第1章 第18話 ただのお休み前のお茶会。
そろそろ陽が傾き始めた頃、アーネスト冒険団御一行様は、〈アーマンジャック(仮)の館〉に帰って来た。
さすがにオヤジを連れて帰る事は出来ないので、途中で別れるのだが、当然の如く、
オヤジは駄々をこねた。あの巨体で。
何とか説得して、お土産を持って会いに行くからと、また軽はずみな約束をして別れたが、その際、オヤジが大きな口を開けてアーネストに迫って来た。
すわ食われる!かと思いきやベロンとひと舐め。味見だろうか?
オヤジはなんか驚いたような顔になって、またひと舐め。
ティラノサウルスの驚いた顔と云うのはよく分からないが、今度は酔っぱらったオヤジみたいに、ふらふらと千鳥足の様な歩き方でで戻って行った。あの巨体で。
本来なら気にする所だが、今日はいろいろあり過ぎたので、レオンハルト先生さえ深く考えないで見送った。
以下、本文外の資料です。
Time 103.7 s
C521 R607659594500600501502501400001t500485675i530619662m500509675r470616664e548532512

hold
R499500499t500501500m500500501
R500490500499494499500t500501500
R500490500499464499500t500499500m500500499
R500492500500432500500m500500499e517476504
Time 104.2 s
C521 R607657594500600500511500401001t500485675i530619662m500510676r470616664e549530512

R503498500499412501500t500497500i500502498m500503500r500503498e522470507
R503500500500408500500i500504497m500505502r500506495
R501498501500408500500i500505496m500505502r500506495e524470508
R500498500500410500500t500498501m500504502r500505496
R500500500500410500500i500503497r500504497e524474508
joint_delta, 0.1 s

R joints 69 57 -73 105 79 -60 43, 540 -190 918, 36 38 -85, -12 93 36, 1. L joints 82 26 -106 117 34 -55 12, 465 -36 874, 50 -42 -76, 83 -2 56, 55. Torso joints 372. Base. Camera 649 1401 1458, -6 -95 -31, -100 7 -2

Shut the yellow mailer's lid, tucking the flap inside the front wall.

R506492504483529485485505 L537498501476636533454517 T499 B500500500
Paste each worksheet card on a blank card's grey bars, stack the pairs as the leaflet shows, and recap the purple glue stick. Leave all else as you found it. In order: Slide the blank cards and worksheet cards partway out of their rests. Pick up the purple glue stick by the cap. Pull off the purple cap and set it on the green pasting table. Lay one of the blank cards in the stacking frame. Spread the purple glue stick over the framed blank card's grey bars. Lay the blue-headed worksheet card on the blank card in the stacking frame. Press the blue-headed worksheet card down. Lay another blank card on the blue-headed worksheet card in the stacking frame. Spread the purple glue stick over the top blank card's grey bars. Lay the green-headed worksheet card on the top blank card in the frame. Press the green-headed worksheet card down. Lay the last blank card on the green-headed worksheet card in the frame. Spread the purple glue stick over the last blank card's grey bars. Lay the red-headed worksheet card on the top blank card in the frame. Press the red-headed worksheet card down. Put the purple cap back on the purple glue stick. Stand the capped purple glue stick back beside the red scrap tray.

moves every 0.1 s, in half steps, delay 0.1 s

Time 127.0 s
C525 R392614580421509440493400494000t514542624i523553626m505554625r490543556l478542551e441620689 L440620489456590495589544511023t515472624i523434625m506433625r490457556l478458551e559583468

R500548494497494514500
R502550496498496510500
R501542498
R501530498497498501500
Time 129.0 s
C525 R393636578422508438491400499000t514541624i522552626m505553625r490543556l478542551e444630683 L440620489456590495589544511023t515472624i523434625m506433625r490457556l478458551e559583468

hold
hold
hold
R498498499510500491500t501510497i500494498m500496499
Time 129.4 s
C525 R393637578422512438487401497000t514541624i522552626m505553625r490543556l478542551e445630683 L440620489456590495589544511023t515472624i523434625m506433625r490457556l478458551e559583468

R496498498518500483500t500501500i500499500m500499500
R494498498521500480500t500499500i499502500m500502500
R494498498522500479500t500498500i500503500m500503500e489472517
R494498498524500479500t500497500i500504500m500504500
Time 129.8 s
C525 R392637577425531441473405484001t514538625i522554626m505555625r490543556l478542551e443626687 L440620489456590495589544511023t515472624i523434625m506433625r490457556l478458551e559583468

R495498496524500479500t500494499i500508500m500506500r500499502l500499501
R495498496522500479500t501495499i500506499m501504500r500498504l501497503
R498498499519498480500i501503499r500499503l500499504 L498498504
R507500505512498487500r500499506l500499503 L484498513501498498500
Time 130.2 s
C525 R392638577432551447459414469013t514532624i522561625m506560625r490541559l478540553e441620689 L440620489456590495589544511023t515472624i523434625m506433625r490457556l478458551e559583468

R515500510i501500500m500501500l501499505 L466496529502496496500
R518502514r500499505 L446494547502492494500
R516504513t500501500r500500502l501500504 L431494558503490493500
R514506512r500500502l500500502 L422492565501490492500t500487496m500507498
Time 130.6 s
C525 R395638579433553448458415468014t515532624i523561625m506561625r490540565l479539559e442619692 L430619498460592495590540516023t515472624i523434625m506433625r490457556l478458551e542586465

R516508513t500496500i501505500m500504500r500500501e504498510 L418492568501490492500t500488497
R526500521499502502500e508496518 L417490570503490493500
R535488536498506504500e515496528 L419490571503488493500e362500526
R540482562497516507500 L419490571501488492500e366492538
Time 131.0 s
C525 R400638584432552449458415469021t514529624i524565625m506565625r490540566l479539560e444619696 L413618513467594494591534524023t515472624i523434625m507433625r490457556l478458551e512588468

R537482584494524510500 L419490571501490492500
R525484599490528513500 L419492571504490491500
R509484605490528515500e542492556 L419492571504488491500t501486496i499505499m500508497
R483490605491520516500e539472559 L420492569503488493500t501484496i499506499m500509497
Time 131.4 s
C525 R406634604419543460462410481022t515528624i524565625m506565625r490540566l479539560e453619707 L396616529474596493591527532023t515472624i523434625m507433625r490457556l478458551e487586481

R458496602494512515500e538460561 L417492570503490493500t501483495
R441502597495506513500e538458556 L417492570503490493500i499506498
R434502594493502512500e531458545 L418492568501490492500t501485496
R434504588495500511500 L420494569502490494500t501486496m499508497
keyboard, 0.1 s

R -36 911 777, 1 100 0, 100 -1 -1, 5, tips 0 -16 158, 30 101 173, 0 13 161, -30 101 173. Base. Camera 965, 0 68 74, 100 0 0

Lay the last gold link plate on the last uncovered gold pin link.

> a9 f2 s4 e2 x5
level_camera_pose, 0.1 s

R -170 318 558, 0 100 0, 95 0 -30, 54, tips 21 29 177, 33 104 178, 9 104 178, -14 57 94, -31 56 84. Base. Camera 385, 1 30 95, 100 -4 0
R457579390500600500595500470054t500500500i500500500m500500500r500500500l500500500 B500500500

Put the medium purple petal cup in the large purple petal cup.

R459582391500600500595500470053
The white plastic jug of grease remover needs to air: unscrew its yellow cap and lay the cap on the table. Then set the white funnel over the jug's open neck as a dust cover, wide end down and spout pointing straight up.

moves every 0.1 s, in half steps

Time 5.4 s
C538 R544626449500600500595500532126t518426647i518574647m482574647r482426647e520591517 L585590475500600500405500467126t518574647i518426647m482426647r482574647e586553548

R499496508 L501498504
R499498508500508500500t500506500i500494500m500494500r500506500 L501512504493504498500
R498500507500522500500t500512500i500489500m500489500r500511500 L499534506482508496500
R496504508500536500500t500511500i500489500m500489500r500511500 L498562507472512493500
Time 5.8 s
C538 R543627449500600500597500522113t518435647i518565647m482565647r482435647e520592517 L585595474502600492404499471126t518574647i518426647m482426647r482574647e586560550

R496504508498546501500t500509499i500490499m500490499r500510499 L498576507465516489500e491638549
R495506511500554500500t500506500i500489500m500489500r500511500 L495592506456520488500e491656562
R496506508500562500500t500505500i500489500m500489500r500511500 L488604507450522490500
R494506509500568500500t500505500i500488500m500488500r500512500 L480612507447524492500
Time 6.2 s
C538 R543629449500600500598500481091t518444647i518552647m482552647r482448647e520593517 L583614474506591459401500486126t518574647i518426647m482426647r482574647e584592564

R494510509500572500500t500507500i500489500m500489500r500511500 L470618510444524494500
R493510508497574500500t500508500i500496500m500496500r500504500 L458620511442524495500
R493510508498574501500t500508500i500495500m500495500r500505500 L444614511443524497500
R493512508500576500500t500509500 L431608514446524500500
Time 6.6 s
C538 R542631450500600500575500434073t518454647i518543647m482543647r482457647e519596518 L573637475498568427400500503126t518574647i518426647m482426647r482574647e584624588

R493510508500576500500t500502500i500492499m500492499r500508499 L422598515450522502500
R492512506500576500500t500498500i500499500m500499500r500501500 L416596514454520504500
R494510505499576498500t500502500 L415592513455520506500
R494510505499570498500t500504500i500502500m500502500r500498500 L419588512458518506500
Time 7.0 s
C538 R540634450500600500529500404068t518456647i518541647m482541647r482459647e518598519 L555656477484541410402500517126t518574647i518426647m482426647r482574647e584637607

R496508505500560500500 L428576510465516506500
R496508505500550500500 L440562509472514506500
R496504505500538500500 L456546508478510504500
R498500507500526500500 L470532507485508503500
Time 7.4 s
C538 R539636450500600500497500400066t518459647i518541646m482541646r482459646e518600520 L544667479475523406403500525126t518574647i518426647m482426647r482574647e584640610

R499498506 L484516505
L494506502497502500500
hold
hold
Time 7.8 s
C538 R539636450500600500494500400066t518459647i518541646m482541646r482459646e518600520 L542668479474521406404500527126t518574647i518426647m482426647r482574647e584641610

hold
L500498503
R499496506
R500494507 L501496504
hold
帰ったら帰ったで蜂の団体が一緒なので、館の住人は大騒ぎ。
そりゃそうだ。
使用してない倉庫を新しい家に提供したが、女王様は納得いかない様子。
結局、館の屋根裏部屋を提供しました。武器なんかも仕舞っていたので、
結構広い。兵隊蜂は館の警護も請け負う事になった。
因みに、女王様の名前は〈ベス〉ね。
本日は疲れたので解散、明日、臨時で定例会議を開いて、
話の場を設ける事になりました。
休む前に、おばあ様と先生と、いつもの様にお茶にいただく。
エリも疲れている様なので、休むようにと言ったのだが、お茶を入れてくれた。
なんかエリさん、怒ってませんか?
植物に触れようとして飛ばされたこと、ティラノサウルスに食われそうになった事、蜂の巣を踏み抜いて蜂に襲われかけたこと、何故か言葉が通じたことなどを話したが、おばあ様はかなり驚かれたようだ。
そりゃそうだ。驚くおばあ様もレアだな。
レオンハルト先生は探査機魔法が上手くいった事、魔族の恐らく幹部であろう人物にあった事、魔王子がアーネストを気にしてる事等を話した。
魔王子が俺を気にしてる?何故だ?
「……その魔王子は転生者でしょうか……?」
ポツリとアーネストが呟く。
「そうかも知れませんね……。」
「…………。」
「……。」
なんか、今、サラッと重要な情報が無かったか?
「…!せ、せせせ先生!先生は転生者を知ってるんですか!?先生は転生者なんですか!?」
俺は焦って唾を飛ばしながら、お茶をひっくり返す勢いで立ち上がり先生に詰め寄ろうとした。
先生はいつもの様に落ち着いたしぐさで俺を制し、静に言った。
「転生者がどういうものかは知っています。が、私は転生者ではありません。」
俺は次の言葉が出ず、口をパクパクさせてた。
「私もお話に混ぜて頂けるのかしら?」
さすが、おばあ様は聞き逃さない。